HMOs: landlords face huge increases in Council Tax bills
Councils are getting HMOs revalued, and hiking the tax bills landlords pay in the process.
Increasing tax costs are a concern for everyone at the moment.
With life becoming ever more expensive, the prospect of higher National Insurance contributions ‒ through the Government’s Health and Social Care levy ‒ is going to impact the financial health of millions.
It’s certainly not the only tax change that is causing pain though, with new reports of a tax shift that is leading to landlords seeing their Council Tax bill multiplied many times over.
Investing in an HMO
The issue centres around properties which are known as houses in multiple occupation (HMO), large homes which are let out by the room.
Tenants then share some communal areas in the property ‒ a perfect example is a student property, where you might have a handful of different tenants each on their own tenancy agreement, but for what is classed as a single property.
HMOs have become somewhat more common, and with it more popular, with investors in recent years.
One obvious reason has been the returns on offer, which have been significantly higher.
For example, a study by mortgage lender Foundation found that in the third quarter of last year (the most recent period) HMOs provided investors with an average yield of 7.2% on their outlay, compared to 7.2% for investments of other types.
HMOs also provide some extra protection against defaults and void periods.
With a regular property investment, if your tenant stops paying, then the property stops making you any money.
That isn’t the case with an HMO ‒ if one tenant stops paying, there’s likely a handful of others who are still paying, limiting the damage.
Tax hike
However, investors with HMOs are reporting being hit with a massive tax hike.
Previously, HMOs were viewed as a single property when it comes to Council Tax.
However, reports in the Telegraph have highlighted the experience of landlords whose properties have been reclassified, so that as far as the tax is concerned each room is effectively a different property.

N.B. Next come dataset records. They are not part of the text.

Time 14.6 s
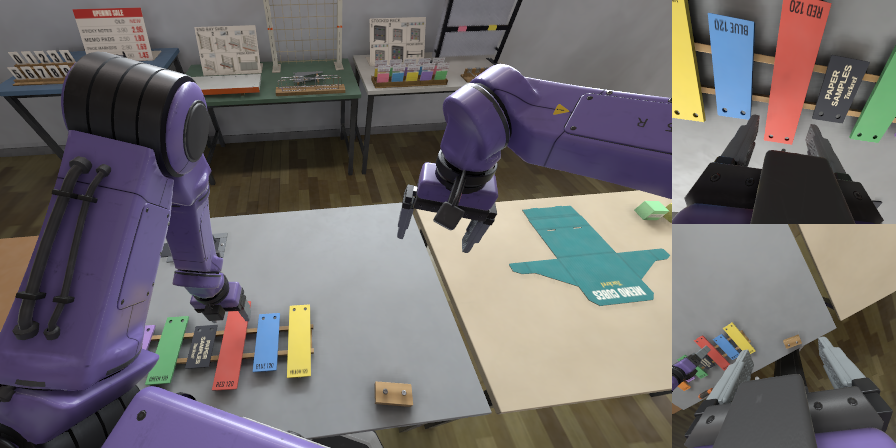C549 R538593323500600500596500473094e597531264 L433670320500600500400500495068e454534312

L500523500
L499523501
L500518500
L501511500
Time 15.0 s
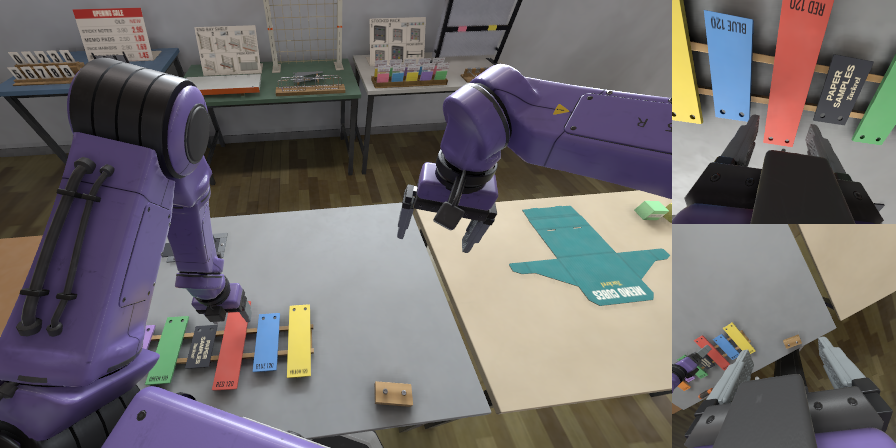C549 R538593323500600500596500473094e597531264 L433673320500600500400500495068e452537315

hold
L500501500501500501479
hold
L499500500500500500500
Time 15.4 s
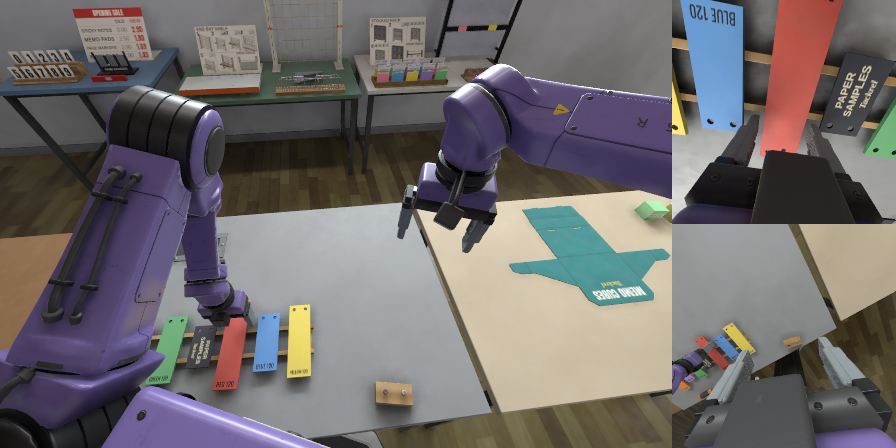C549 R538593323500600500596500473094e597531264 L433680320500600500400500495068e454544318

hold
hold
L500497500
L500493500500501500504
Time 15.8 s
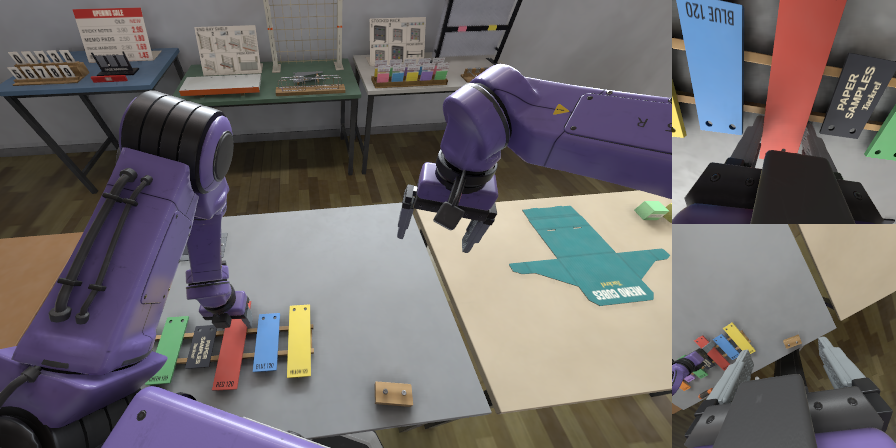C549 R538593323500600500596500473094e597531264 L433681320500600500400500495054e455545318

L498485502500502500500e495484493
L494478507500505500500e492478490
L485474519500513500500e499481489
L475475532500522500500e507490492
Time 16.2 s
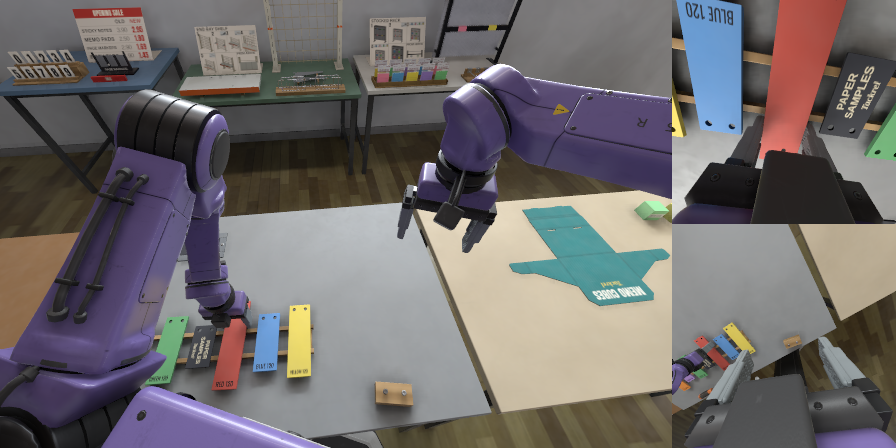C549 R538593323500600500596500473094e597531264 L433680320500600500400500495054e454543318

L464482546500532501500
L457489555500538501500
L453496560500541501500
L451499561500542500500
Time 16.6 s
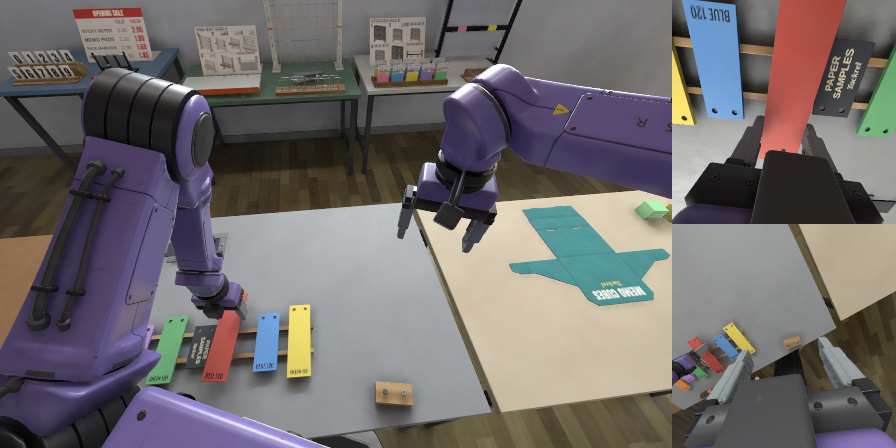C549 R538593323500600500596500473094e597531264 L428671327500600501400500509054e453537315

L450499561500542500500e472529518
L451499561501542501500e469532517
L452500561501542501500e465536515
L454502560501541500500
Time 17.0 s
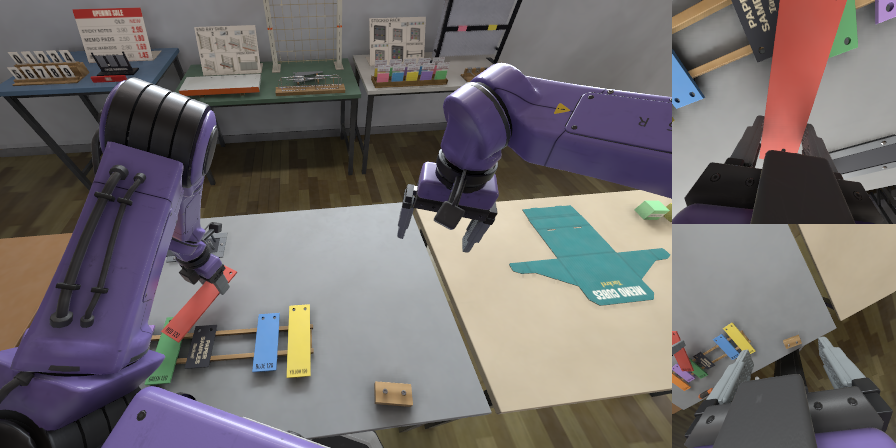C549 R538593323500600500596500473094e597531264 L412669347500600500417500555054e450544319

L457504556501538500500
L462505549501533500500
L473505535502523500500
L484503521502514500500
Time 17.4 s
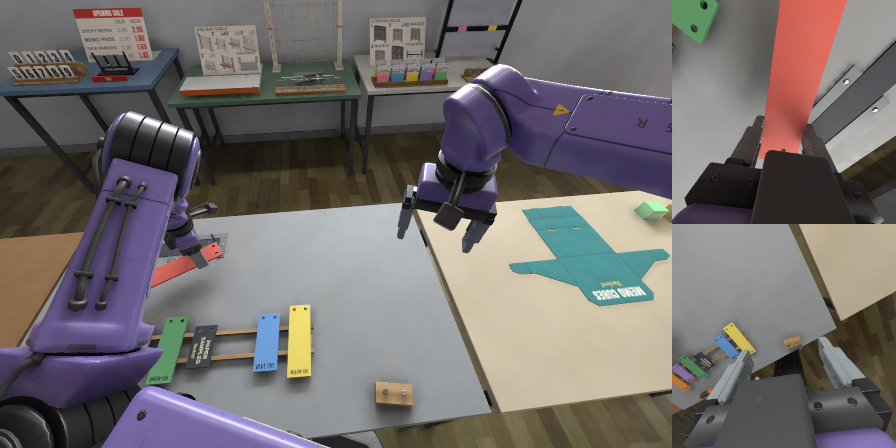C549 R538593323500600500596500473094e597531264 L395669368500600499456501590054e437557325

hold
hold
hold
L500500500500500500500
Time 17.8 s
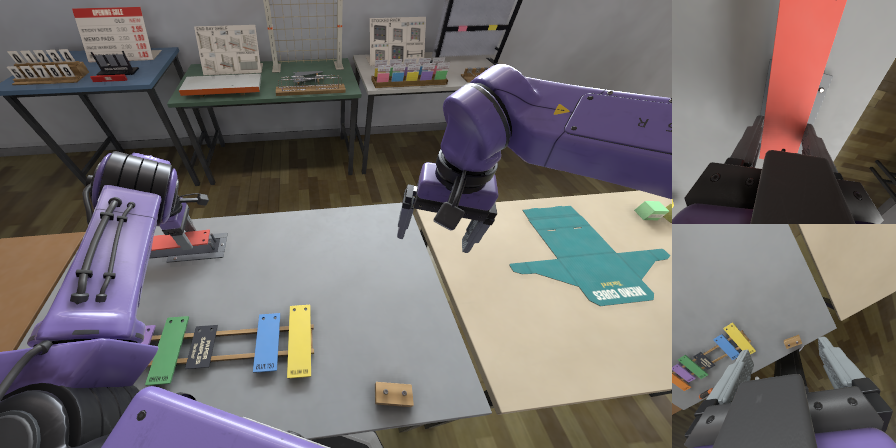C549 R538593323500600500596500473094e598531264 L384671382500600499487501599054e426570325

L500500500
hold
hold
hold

As a result, landlords are seeing their Council Tax bills jump many times over. One landlord who spoke to the Telegraph said his bill had risen from £1,821 a year to £7,287, for example.
Why is this happening?
There is a simple answer to this one ‒ money. Councils have seen their funding slashed by central Government in recent years, but still need to cover the cost of the various public services they provide.
And milking landlords for a bit more cash seems as good a way as any of raising some additional funds.
It’s worth highlighting here that councils don’t classify the properties themselves ‒ instead they task the Valuation Office with determining whether HMOs should be classified as single or multiple properties.
However, according to property industry experts this is becoming far more frequent, with increasing numbers of landlords facing significantly larger Council Tax bills than expected.
That then leaves them three options ‒ absorb the costs themselves, pass them on to the tenant, or sell up the property entirely.
Is this really a bad thing?
There will inevitably be some who think this situation is great, since it makes life harder for landlords.
If properties become less profitable, then investors are less likely to keep backing it, making it easier for normal homebuyers to get on or move up the ladder. That’s the thinking, anyway.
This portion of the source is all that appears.